It’s about the high performance data capture (and a little about the auto manufacturing capabilities) — McLaren meets Apple??
At Notion we have been keeping an eye on the automotive industry for a while now as we believe it’s a market that, as it transitions from selling cars to offering mobility as a service, will cause broader tectonic shifts into our overall way of life, and not just in terms of transportation. We started our venture in this massive transition by joining FIVE.AI’s journey earlier this year.
So when the rumors started a couple of weeks ago that Apple might have taken an interest in McLaren we decided to take a look at why McLaren might make an interesting acquisition target, and what this means for tech companies trying to partner with more traditional auto manufacturers. And to be clear, we’re still not sure if we are looking at an acquisition, strategic investment, a partnership, or just unfounded gossip.

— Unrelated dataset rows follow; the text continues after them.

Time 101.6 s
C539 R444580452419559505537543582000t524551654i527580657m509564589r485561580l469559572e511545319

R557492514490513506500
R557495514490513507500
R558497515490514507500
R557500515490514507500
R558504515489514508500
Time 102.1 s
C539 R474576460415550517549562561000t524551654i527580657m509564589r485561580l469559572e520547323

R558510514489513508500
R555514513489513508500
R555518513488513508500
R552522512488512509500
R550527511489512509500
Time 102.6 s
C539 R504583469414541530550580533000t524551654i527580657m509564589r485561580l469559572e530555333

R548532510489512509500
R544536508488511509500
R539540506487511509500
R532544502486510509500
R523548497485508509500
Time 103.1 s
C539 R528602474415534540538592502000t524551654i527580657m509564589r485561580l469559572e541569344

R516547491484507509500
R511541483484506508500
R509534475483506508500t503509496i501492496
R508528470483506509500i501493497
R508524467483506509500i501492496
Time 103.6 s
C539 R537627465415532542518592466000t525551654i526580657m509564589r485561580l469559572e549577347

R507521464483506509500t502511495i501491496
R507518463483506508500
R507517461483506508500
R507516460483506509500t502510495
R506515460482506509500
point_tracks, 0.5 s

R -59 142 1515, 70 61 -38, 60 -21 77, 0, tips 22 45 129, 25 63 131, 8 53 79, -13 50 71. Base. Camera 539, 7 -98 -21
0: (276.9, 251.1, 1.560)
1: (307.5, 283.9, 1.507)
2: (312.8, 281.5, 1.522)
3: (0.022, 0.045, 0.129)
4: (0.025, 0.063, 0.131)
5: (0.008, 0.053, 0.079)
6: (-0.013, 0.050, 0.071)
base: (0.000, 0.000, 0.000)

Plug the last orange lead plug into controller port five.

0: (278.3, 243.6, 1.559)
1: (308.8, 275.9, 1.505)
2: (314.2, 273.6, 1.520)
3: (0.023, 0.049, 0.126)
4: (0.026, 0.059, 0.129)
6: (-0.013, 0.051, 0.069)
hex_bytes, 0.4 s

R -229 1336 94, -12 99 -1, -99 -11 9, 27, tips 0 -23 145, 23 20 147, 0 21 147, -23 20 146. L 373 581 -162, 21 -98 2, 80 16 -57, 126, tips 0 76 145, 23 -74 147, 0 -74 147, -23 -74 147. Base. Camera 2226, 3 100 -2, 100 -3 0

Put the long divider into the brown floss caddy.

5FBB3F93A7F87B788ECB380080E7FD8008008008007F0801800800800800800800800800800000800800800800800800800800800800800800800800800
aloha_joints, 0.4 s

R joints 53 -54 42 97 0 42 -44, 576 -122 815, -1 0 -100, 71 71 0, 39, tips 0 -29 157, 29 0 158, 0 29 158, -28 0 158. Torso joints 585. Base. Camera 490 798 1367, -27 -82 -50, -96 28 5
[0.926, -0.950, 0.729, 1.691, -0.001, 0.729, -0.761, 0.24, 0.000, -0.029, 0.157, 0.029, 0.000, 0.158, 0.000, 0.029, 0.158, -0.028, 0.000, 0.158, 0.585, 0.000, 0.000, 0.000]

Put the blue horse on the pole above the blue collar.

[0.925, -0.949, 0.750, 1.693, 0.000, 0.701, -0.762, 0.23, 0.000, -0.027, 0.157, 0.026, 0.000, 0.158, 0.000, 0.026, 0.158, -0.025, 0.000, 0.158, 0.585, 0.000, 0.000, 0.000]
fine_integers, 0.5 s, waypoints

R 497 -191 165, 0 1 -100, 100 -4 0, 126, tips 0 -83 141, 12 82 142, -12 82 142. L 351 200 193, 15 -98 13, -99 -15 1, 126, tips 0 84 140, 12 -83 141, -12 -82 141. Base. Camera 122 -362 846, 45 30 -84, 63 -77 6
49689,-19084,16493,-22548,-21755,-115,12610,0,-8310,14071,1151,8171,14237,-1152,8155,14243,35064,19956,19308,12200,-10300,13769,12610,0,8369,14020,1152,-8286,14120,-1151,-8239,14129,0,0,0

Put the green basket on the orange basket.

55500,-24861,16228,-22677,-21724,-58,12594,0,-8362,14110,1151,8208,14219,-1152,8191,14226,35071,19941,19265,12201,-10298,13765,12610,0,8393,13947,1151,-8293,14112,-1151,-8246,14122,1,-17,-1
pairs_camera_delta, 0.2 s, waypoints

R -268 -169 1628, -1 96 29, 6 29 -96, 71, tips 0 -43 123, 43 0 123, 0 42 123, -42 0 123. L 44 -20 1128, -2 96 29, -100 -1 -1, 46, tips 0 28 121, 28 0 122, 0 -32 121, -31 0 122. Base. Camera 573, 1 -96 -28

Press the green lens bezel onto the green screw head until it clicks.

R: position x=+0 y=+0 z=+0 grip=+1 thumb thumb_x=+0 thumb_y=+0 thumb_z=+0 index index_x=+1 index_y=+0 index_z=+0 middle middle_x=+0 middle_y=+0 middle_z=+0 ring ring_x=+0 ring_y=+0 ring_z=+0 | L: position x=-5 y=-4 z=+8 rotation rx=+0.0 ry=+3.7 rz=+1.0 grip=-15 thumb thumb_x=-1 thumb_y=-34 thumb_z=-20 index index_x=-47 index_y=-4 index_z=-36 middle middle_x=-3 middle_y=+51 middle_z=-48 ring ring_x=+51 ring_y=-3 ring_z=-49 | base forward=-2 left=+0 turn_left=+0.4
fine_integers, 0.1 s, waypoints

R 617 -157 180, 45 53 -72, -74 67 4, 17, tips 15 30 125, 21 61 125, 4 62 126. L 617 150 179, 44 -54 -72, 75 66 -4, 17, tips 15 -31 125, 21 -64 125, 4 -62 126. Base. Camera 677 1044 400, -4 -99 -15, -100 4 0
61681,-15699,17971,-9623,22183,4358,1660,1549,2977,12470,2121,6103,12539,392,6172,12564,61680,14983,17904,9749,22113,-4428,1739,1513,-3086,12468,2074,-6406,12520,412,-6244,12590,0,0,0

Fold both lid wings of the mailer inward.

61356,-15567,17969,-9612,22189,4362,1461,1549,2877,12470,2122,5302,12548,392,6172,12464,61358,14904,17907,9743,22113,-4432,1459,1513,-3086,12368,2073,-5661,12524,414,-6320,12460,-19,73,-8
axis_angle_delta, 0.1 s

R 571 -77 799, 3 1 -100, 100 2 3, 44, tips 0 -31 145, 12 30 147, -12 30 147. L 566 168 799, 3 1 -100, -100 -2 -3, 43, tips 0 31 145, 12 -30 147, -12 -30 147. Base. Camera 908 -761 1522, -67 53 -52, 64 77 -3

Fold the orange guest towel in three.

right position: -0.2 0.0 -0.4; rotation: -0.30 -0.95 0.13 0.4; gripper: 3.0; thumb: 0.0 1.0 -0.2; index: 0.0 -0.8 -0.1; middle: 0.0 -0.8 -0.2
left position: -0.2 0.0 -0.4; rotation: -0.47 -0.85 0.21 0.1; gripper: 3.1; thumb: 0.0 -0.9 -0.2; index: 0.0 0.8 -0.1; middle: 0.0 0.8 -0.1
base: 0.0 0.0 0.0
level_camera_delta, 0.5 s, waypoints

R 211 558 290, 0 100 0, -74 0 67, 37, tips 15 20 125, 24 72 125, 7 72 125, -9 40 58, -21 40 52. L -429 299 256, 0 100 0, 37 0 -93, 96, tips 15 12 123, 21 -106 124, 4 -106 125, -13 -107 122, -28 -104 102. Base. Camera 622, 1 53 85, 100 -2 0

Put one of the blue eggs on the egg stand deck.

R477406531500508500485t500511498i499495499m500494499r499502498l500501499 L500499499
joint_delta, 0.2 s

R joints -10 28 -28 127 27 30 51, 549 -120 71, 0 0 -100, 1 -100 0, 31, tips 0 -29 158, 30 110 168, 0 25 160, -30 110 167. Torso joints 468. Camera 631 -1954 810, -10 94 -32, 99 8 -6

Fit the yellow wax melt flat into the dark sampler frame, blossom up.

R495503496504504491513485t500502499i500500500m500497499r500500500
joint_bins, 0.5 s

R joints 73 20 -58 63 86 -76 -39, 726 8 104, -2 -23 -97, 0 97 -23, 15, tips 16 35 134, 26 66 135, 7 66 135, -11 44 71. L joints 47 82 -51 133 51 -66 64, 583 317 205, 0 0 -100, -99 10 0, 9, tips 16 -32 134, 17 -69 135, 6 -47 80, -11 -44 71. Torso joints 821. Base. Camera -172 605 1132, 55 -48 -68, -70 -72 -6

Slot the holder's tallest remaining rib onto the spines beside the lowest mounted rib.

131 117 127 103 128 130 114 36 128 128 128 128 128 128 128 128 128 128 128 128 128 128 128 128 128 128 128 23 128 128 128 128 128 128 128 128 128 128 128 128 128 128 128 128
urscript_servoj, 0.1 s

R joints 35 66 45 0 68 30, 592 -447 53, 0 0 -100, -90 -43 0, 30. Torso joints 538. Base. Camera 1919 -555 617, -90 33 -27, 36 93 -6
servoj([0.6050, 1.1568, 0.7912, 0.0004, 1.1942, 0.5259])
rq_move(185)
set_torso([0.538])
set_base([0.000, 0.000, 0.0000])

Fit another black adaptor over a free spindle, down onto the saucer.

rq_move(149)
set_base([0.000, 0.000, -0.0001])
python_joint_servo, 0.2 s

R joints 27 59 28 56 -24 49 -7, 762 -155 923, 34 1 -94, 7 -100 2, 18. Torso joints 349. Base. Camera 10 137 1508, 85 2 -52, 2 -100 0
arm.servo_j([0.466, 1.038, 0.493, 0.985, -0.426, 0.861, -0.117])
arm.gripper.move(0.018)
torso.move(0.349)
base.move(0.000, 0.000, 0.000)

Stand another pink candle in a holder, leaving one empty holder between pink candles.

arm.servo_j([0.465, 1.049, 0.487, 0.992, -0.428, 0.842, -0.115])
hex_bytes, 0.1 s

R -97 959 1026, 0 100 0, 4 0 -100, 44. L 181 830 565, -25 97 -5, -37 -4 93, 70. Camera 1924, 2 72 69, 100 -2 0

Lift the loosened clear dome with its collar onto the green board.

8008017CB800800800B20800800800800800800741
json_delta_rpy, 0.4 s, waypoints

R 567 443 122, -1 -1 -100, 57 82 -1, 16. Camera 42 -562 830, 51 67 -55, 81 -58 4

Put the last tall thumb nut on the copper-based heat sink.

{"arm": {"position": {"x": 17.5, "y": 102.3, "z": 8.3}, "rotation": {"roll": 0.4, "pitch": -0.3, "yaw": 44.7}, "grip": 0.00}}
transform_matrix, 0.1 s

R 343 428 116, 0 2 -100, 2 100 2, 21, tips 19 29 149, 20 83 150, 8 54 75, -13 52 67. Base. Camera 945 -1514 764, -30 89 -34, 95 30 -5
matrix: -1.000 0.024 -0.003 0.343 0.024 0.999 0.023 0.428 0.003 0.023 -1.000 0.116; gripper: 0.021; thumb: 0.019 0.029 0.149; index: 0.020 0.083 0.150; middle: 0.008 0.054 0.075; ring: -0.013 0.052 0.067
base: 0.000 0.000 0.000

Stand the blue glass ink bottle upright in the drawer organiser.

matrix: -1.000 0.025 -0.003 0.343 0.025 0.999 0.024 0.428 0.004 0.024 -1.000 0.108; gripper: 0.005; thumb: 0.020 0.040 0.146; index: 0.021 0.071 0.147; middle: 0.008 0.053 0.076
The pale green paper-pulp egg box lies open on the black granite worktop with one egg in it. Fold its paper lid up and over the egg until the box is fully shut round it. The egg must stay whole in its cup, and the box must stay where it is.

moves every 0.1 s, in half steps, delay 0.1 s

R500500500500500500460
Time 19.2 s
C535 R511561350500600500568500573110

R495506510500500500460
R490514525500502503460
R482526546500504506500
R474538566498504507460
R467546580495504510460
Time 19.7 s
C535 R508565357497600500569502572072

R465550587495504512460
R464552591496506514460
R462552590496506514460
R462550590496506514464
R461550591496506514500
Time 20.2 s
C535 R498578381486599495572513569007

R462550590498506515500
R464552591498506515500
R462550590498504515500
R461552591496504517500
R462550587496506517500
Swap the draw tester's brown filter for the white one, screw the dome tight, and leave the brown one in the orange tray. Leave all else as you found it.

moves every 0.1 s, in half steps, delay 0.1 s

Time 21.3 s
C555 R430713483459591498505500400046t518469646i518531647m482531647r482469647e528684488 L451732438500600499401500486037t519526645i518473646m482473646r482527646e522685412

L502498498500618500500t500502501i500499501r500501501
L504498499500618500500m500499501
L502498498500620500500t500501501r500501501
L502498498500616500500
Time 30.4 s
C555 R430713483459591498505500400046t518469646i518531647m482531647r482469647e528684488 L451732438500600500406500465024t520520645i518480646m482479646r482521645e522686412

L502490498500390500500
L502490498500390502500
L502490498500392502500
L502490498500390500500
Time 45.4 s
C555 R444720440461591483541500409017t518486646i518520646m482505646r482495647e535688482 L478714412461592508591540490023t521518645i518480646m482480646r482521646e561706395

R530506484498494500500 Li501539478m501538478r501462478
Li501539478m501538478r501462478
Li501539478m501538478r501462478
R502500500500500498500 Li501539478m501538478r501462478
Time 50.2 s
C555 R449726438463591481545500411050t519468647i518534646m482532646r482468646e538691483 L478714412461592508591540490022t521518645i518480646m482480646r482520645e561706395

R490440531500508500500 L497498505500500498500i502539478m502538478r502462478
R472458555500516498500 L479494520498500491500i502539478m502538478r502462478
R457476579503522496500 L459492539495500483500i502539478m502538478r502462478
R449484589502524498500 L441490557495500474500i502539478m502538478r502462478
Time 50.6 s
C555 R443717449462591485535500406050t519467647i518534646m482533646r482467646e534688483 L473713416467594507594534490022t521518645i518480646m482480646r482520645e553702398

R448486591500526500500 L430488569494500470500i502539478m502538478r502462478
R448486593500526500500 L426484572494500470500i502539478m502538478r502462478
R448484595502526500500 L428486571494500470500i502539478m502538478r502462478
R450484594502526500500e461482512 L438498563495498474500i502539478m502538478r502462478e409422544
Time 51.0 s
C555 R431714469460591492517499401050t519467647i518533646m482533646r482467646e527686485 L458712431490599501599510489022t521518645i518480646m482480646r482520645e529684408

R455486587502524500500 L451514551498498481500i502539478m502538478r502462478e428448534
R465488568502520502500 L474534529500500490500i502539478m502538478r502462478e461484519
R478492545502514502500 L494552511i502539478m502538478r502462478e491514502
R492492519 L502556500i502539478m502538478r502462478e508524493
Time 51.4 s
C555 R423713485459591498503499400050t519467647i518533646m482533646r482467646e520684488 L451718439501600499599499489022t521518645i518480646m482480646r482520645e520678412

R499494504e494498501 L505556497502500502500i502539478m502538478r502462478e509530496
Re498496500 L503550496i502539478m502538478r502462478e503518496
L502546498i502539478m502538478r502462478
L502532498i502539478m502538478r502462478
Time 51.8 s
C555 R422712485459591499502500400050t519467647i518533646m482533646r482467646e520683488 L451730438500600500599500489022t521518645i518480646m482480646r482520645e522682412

The British automotive company was founded in 1965 by Bruce McLaren as a motor racing team. It has since then grown into a conglomerate with $475M in revenues and has diversified into other precision manufacturing areas. The group is now broken down into:
McLaren Applied Technologies
Absolute Taste (A thriving luxury catering business…)
McLaren Technology Centre
While a few of these might represent an interesting acquisition target, the one to focus on is McLaren Applied Technologies (previous McLaren Electronic Systems); in my view the crown jewel. The Applied Technology team which creates control and data systems has applied its research across healthcare and energy amongst other sectors but their true expertise lies of course in automotive and especially in the highest levels of motorsport. Their high-rate real time telemetry systems were first used for sports cars at Le Mans in 1991 and in F1 in 1993. They now provide the powertrain control and principal data logging tools for all competitors in those championships which are capable of dealing with large volumes of time-series data generated from various sensors in real time (including F1, Nascar, IndyCar etc). Some of their flagship products, like vTAG and ATLAS, focus on the viewing, analysis, recording and management of data primarily in the field of body dynamics (body roll, damper height, body flex etc). The team also developed an extensive and impressive collection of sensors. All of this allows teams to analyze data in real time, run simulations, and optimize their vehicles accordingly.
It is easy to understand why Apple might be interested in a team that has developed such high quality hardware and software technologies that have successfully been embedded into racing cars, performing while being subjected to the most extreme conditions. Especially the modeling and simulation expertise on the team would be a highly sought after talent pool. This would allow anyone managing an autonomous vehicle fleet, the ability to track, analyze, and control virtually all aspects of vehicles in motion, in real time. This is a set of capabilities which Apple (rumoured to be building its own vehicle), and most pure tech players have yet to develop, and acquiring/partnering with someone like McLaren could help them significantly speed up their product roadmap. The traditional vehicle OEMs would have developed in-house expertise for some of these capabilities over the years, but for someone building a vehicle themselves, Apple will need to have this in house as well to complete another piece of its full-stack puzzle.
While working at Living PlanIT I had the pleasure of engaging extensively with the Mclaren Applied Technologies team as one of our partners and seen their impressive operations and quality of their work. (I also had the pleasure to also visit their amazing technology centre in Woking on several occasions — a must visit for F1 fans). So no wonder they’re a target for any serious player in the autonomous vehicle space.
As this point, it’s hard to tell if these rumors are substantiated, nothing but gossips, or serious acquisition talks that fall through without ever going public. What is clear is that pure tech players will struggle to build a car on their own. We’ve seen Google and Apple push back their release dates and cycle through a few project leaders. Up until now, analysts have focused on traditional OEM’s lead in terms of manufacturing and infrastructure as opposed to tech player’s owning the state of the art in terms of machine learning. Players have tried to compensate with investments (Tesla Giga-Factory) and acquisitions (GM-Cruise), but one area that has been ignored is high performance data capture. Regular winners at LeMan and F1 have used, and enriched, systems like those produced by McLaren Applied Technology. Just a GM’s acquisition of Cruise triggered an applied ML for automotive acquisition race, an Apple-McLaren announcement could do the same for high performance data capture systems.